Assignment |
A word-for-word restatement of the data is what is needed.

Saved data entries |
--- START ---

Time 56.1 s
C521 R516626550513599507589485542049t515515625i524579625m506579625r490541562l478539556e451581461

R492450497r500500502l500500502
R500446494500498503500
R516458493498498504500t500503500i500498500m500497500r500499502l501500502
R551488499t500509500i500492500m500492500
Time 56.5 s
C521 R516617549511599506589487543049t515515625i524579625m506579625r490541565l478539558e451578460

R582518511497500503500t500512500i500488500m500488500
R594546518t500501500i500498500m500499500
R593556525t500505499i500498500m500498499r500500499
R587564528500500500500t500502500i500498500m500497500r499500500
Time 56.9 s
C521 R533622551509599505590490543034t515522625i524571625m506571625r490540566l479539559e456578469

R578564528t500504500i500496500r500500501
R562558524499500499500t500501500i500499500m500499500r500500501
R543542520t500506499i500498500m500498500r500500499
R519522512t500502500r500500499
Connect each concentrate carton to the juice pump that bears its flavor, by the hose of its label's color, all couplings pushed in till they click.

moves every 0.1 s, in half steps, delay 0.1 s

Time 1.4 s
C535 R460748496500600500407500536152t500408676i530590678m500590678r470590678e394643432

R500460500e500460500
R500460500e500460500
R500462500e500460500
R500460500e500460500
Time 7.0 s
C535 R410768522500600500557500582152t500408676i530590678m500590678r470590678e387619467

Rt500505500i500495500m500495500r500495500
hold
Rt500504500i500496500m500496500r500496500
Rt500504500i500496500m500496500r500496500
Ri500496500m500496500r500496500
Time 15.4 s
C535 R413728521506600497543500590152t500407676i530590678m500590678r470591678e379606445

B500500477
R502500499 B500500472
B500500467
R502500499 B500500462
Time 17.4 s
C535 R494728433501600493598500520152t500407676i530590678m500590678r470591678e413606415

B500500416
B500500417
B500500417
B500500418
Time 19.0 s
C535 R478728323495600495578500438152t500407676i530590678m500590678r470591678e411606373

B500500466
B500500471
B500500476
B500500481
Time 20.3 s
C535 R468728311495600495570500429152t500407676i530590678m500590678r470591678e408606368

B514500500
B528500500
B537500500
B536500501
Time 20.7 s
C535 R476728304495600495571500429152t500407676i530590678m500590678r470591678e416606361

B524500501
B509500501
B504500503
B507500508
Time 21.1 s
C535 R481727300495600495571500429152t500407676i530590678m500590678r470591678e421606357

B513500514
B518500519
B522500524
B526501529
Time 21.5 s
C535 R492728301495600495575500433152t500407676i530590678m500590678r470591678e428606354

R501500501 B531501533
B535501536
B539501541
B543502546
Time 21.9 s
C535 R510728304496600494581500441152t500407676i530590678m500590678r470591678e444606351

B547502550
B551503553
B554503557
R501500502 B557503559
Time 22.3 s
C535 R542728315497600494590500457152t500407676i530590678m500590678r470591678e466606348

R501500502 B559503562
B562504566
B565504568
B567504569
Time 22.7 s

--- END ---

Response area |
Time 56.1 s
C521 R516626550513599507589485542049t515515625i524579625m506579625r490541562l478539556e451581461

R492450497r500500502l500500502
R500446494500498503500
R516458493498498504500t500503500i500498500m500497500r500499502l501500502
R551488499t500509500i500492500m500492500
Time 56.5 s
C521 R516617549511599506589487543049t515515625i524579625m506579625r490541565l478539558e451578460

R582518511497500503500t500512500i500488500m500488500
R594546518t500501500i500498500m500499500
R593556525t500505499i500498500m500498499r500500499
R587564528500500500500t500502500i500498500m500497500r499500500
Time 56.9 s
C521 R533622551509599505590490543034t515522625i524571625m506571625r490540566l479539559e456578469

R578564528t500504500i500496500r500500501
R562558524499500499500t500501500i500499500m500499500r500500501
R543542520t500506499i500498500m500498500r500500499
R519522512t500502500r500500499
Connect each concentrate carton to the juice pump that bears its flavor, by the hose of its label's color, all couplings pushed in till they click.

moves every 0.1 s, in half steps, delay 0.1 s

Time 1.4 s
C535 R460748496500600500407500536152t500408676i530590678m500590678r470590678e394643432

R500460500e500460500
R500460500e500460500
R500462500e500460500
R500460500e500460500
Time 7.0 s
C535 R410768522500600500557500582152t500408676i530590678m500590678r470590678e387619467

Rt500505500i500495500m500495500r500495500
hold
Rt500504500i500496500m500496500r500496500
Rt500504500i500496500m500496500r500496500
Ri500496500m500496500r500496500
Time 15.4 s
C535 R413728521506600497543500590152t500407676i530590678m500590678r470591678e379606445

B500500477
R502500499 B500500472
B500500467
R502500499 B500500462
Time 17.4 s
C535 R494728433501600493598500520152t500407676i530590678m500590678r470591678e413606415

B500500416
B500500417
B500500417
B500500418
Time 19.0 s
C535 R478728323495600495578500438152t500407676i530590678m500590678r470591678e411606373

B500500466
B500500471
B500500476
B500500481
Time 20.3 s
C535 R468728311495600495570500429152t500407676i530590678m500590678r470591678e408606368

B514500500
B528500500
B537500500
B536500501
Time 20.7 s
C535 R476728304495600495571500429152t500407676i530590678m500590678r470591678e416606361

B524500501
B509500501
B504500503
B507500508
Time 21.1 s
C535 R481727300495600495571500429152t500407676i530590678m500590678r470591678e421606357

B513500514
B518500519
B522500524
B526501529
Time 21.5 s
C535 R492728301495600495575500433152t500407676i530590678m500590678r470591678e428606354

R501500501 B531501533
B535501536
B539501541
B543502546
Time 21.9 s
C535 R510728304496600494581500441152t500407676i530590678m500590678r470591678e444606351

B547502550
B551503553
B554503557
R501500502 B557503559
Time 22.3 s
C535 R542728315497600494590500457152t500407676i530590678m500590678r470591678e466606348

R501500502 B559503562
B562504566
B565504568
B567504569
Time 22.7 s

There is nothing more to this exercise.